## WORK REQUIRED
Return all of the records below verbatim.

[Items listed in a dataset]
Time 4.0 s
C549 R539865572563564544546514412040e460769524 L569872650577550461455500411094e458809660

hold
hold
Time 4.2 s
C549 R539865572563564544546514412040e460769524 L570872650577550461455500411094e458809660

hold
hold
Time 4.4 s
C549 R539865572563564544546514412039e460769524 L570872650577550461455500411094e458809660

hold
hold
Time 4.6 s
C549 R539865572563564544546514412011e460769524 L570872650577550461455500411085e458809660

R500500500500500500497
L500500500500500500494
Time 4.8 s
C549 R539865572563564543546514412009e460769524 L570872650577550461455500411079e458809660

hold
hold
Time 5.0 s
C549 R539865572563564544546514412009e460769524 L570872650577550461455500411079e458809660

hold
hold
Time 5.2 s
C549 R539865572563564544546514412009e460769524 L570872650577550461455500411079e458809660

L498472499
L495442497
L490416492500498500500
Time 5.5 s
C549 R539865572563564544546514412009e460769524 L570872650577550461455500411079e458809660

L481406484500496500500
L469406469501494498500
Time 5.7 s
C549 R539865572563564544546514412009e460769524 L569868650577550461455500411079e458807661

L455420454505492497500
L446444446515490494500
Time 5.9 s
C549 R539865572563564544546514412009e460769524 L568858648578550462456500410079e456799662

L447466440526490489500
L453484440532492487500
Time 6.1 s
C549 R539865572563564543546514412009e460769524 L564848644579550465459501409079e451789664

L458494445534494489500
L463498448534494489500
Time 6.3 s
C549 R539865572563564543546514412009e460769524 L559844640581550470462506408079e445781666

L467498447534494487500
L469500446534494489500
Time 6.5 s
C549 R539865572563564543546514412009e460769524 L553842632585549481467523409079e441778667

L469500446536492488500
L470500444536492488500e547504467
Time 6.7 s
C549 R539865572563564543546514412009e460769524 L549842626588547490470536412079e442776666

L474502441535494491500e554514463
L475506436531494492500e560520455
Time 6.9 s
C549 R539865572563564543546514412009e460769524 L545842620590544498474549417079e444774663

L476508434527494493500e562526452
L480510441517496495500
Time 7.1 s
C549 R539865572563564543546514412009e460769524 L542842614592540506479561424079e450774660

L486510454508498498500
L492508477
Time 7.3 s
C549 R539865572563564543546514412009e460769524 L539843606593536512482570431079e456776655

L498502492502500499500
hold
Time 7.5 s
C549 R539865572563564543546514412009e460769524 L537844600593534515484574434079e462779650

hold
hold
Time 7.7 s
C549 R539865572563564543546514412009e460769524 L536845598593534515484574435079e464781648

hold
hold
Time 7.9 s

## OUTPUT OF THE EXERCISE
Time 4.0 s
C549 R539865572563564544546514412040e460769524 L569872650577550461455500411094e458809660

hold
hold
Time 4.2 s
C549 R539865572563564544546514412040e460769524 L570872650577550461455500411094e458809660

hold
hold
Time 4.4 s
C549 R539865572563564544546514412039e460769524 L570872650577550461455500411094e458809660

hold
hold
Time 4.6 s
C549 R539865572563564544546514412011e460769524 L570872650577550461455500411085e458809660

R500500500500500500497
L500500500500500500494
Time 4.8 s
C549 R539865572563564543546514412009e460769524 L570872650577550461455500411079e458809660

hold
hold
Time 5.0 s
C549 R539865572563564544546514412009e460769524 L570872650577550461455500411079e458809660

hold
hold
Time 5.2 s
C549 R539865572563564544546514412009e460769524 L570872650577550461455500411079e458809660

L498472499
L495442497
L490416492500498500500
Time 5.5 s
C549 R539865572563564544546514412009e460769524 L570872650577550461455500411079e458809660

L481406484500496500500
L469406469501494498500
Time 5.7 s
C549 R539865572563564544546514412009e460769524 L569868650577550461455500411079e458807661

L455420454505492497500
L446444446515490494500
Time 5.9 s
C549 R539865572563564544546514412009e460769524 L568858648578550462456500410079e456799662

L447466440526490489500
L453484440532492487500
Time 6.1 s
C549 R539865572563564543546514412009e460769524 L564848644579550465459501409079e451789664

L458494445534494489500
L463498448534494489500
Time 6.3 s
C549 R539865572563564543546514412009e460769524 L559844640581550470462506408079e445781666

L467498447534494487500
L469500446534494489500
Time 6.5 s
C549 R539865572563564543546514412009e460769524 L553842632585549481467523409079e441778667

L469500446536492488500
L470500444536492488500e547504467
Time 6.7 s
C549 R539865572563564543546514412009e460769524 L549842626588547490470536412079e442776666

L474502441535494491500e554514463
L475506436531494492500e560520455
Time 6.9 s
C549 R539865572563564543546514412009e460769524 L545842620590544498474549417079e444774663

L476508434527494493500e562526452
L480510441517496495500
Time 7.1 s
C549 R539865572563564543546514412009e460769524 L542842614592540506479561424079e450774660

L486510454508498498500
L492508477
Time 7.3 s
C549 R539865572563564543546514412009e460769524 L539843606593536512482570431079e456776655

L498502492502500499500
hold
Time 7.5 s
C549 R539865572563564543546514412009e460769524 L537844600593534515484574434079e462779650

hold
hold
Time 7.7 s
C549 R539865572563564543546514412009e460769524 L536845598593534515484574435079e464781648

hold
hold
Time 7.9 s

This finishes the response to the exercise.